I'd love to try my hand at historical mysteries — I love reading mysteries, both historical and contemporary — and I'd also like to try a multi-layered art history mystery-thriller-speculative
fiction thing. I'm developing some ideas along both these lines. I'd like to try YA sometime, and
books for small children too (I played with some ideas when my kids were small, but I was always so busy then – if I have grandchildren one day, I might try that for them). I love reading contemporary romantic thrillers, and I've got a few ideas there as well. And ghosts. I would love to write ghost stories.
Lady Macbeth paperback cover

I've always wanted to write historical romance, and I've been very lucky to be able to fulfill thatdream. And I've been lucky in another writing dream — big, deeply researched mainstream historical novels, which I've done in Lady Macbeth and Queen Hereafter, and I'm continuing along that vein. These books are a huge challenge in the research and in building a bigger story than we generally can pull off in a historical romance. I'm also keen on writing nonfiction history – I'm working on something now, and I've had some opportunity to write articles for historical and clan history journals, which I really enjoy doing.
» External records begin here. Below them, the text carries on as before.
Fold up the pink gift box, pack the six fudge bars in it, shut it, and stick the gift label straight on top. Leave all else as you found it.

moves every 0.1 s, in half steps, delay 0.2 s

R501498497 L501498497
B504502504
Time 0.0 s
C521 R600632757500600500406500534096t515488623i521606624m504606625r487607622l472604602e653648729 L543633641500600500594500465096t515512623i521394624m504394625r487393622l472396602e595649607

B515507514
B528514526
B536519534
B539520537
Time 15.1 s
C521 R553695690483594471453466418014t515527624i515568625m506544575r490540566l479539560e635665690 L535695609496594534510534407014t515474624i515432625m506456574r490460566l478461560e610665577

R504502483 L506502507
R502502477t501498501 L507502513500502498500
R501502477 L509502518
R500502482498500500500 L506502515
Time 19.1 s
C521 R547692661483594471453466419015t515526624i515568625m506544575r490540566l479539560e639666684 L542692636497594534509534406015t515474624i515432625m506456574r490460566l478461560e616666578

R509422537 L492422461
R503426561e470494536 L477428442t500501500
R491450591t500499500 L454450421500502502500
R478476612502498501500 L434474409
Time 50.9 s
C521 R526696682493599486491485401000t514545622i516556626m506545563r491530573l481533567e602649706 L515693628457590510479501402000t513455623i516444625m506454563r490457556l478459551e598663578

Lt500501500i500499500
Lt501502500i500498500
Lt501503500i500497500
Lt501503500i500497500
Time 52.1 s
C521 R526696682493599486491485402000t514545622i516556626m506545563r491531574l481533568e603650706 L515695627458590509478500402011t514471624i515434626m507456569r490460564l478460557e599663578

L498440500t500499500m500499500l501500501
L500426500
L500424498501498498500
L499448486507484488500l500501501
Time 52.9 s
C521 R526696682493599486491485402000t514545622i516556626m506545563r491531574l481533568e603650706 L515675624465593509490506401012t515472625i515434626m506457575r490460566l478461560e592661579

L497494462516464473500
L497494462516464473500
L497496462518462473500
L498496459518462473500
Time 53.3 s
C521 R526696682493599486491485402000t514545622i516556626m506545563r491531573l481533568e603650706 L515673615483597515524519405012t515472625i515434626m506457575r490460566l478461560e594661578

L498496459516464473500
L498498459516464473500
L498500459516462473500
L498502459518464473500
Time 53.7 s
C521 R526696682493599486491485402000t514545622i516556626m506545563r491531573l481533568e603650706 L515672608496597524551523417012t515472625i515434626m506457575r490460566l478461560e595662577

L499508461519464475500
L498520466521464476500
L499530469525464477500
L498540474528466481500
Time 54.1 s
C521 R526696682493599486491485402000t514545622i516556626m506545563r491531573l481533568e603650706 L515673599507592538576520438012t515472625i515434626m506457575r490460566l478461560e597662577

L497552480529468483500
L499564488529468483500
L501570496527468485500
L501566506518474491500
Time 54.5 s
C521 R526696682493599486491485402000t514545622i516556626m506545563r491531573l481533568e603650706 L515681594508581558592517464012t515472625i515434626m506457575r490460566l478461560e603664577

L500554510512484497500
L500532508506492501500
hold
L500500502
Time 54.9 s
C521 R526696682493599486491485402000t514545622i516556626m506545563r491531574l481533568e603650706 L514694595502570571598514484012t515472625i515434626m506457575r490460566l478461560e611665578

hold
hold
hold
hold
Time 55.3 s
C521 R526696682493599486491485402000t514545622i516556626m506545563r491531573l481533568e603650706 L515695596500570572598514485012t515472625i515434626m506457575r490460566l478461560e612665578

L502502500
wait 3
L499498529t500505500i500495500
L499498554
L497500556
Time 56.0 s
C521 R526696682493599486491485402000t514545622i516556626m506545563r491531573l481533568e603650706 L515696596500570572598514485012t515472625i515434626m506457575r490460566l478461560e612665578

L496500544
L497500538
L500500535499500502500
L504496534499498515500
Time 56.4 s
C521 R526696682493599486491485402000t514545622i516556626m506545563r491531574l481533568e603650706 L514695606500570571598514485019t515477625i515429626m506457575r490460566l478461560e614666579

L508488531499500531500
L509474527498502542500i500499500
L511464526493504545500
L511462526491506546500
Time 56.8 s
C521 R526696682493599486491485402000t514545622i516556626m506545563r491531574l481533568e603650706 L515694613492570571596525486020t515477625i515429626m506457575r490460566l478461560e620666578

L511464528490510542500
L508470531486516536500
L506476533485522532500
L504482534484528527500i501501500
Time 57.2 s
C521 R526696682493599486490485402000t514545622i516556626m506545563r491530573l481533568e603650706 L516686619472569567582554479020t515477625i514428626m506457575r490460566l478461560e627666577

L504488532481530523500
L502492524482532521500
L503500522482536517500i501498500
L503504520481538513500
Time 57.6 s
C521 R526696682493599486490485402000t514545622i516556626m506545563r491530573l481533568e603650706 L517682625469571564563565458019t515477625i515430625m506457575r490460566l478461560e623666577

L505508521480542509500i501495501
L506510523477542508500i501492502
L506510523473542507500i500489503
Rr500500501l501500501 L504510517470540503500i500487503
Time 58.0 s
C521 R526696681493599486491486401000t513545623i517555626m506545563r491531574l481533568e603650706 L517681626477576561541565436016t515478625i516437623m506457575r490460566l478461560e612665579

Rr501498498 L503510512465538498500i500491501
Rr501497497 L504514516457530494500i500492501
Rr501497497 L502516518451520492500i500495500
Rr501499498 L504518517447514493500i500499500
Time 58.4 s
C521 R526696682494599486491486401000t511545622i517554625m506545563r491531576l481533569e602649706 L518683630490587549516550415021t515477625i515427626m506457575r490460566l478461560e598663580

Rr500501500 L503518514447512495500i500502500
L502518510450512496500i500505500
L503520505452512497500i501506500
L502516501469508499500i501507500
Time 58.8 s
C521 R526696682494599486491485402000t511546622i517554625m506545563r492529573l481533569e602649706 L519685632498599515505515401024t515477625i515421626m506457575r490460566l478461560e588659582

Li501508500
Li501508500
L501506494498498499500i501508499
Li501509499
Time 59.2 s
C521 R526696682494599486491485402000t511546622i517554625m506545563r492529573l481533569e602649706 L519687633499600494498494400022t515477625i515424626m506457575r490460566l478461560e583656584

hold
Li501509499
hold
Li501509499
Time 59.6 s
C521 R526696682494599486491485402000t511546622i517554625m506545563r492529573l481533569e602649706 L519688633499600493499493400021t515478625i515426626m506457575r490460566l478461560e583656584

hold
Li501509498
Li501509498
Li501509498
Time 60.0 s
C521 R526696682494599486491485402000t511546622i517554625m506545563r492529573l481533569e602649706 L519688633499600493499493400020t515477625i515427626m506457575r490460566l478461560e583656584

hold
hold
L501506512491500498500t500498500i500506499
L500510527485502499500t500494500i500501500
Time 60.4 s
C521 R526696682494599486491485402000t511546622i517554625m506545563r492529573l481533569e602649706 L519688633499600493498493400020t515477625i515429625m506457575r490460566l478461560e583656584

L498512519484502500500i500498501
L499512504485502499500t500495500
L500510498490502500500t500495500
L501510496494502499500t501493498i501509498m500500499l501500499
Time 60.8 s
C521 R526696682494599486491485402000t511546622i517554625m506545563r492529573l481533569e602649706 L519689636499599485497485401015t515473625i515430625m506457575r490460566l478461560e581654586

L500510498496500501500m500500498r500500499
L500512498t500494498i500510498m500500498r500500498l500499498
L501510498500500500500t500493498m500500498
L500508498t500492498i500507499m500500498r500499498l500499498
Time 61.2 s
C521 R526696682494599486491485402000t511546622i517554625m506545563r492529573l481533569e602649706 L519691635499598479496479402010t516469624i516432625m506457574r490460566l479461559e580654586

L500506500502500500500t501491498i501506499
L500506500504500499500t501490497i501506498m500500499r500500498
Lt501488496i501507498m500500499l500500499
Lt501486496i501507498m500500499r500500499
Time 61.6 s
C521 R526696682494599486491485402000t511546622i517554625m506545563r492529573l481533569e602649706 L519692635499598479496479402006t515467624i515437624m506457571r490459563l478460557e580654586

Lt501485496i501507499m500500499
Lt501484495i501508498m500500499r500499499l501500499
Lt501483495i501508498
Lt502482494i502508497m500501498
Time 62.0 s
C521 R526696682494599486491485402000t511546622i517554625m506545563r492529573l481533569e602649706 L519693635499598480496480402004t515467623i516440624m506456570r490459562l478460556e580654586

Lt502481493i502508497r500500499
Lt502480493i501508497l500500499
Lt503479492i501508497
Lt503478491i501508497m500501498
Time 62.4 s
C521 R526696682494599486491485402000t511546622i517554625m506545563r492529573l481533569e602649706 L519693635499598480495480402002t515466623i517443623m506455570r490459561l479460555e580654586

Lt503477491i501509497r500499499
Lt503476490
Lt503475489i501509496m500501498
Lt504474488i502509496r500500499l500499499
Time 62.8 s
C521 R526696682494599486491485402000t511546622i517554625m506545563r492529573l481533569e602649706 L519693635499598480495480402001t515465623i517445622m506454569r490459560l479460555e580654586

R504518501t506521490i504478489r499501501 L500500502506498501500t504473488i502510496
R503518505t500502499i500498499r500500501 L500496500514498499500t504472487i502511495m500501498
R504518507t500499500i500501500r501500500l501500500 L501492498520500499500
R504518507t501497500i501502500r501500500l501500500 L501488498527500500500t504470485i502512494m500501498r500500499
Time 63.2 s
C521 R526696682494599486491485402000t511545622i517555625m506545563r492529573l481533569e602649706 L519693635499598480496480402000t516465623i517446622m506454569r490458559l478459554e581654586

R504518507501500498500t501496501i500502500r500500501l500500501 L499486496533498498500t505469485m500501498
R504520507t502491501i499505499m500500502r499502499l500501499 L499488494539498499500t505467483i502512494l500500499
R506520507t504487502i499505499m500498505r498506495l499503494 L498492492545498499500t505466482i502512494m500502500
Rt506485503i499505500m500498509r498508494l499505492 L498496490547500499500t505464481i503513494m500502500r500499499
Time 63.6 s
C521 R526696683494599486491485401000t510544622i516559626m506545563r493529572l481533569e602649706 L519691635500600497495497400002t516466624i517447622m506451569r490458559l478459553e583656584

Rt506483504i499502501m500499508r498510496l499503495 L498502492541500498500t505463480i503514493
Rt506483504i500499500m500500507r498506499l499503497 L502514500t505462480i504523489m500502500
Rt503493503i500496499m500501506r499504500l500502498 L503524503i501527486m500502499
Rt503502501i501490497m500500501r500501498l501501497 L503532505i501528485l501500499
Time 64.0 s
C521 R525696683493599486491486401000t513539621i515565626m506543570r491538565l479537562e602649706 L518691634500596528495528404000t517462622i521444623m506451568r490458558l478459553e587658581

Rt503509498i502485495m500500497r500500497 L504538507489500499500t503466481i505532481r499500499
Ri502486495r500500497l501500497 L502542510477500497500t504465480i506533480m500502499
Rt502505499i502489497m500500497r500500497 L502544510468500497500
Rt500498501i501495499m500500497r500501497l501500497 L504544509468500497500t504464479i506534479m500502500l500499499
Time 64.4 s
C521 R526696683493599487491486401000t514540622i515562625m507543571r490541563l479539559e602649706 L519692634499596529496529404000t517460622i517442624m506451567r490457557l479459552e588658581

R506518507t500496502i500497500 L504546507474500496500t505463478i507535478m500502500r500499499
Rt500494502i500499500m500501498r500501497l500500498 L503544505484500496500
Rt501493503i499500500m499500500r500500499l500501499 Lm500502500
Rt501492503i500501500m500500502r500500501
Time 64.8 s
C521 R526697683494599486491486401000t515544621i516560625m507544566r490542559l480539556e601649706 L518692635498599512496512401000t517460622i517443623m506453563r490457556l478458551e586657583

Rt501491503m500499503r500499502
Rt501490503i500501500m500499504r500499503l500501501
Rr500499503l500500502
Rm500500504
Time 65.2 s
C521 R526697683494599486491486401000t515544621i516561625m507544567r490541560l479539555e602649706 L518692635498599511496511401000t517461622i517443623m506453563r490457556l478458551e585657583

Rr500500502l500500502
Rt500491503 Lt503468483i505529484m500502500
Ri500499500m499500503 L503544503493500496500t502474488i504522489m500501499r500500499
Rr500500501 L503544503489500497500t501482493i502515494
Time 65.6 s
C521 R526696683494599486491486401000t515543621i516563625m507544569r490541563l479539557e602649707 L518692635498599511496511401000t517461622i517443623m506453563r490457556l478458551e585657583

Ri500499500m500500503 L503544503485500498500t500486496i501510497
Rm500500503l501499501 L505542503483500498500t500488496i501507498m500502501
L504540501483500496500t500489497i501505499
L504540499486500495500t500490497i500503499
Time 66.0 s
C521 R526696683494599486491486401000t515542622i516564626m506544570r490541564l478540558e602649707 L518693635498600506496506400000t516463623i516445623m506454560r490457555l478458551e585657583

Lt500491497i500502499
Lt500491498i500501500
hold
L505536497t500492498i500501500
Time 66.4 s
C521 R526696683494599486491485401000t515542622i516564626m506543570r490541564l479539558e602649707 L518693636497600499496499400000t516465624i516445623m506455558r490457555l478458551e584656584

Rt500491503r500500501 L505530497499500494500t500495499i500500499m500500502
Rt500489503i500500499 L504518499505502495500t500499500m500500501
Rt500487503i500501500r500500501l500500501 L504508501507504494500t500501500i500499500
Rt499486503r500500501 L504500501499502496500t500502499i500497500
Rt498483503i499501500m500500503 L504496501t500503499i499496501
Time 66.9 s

But for a quick, part-time, dream writer's job – I've always wanted to be the person who names the paint colors. Whisper of Dawn Pink, Eloquent Aqua, Fairy Grove Green, Purple Tango, Cinnamon Cream … How do you get that gig? I'd love to give it a try!

Anne here:
My trouble is, I'd like to write everything. I have a sci/fi fantasy series that's been in my head for years. I also would love to write contemporary romantic comedy. I had a sequel planned for my contemporary rom/com sheriff story but the line  it was published in wasn't doing well, so I never wrote it. And before I discovered romance I was a big reader of crime fiction—I still am— and I'd love to write a crime novel.

The reason I haven't tried writing all of these different stories in different genres is that I'm a slow writer and I have to earn my own living, and swapping from genre to genre is a sure way to lose readers. I was advised early on to concentrate on my historicals, and I do love writing them. And readers keep asking for other characters' stories, and I do want to write them… But maybe one day I'll get to "play" in other genres.

Mary Jo

I read all genres, and particularly loved history, sf/f, romance, and happy endings. The great thing about writing romance is that just about all elements can be incorporated into a story as long as the romance is strong and the ending is happy.  I like adventure, so my characters get into trouble a lot. <G>

Occasionally I’ve written mystery, but more often suspense elements, since that’s easier. (Mystery requires an orderly mind and clues, while with suspense, you can get away with a maniac in the woodshed.) When the Muse began banging for more variety, I’ve mostly been able to indulge her. When I was bit by a contemporary idea, I wrote a trilogy of contemporary/women’s fiction romances. When I added fantasy to my historicals, I ended up with a Del Rey fantasy contract. I really wanted to write about Dunkirk, and that ended in a young adult paranormal/historical series. I’m not fast enough to successfully write in more than one genre, but these side trips have kept the Muse happy.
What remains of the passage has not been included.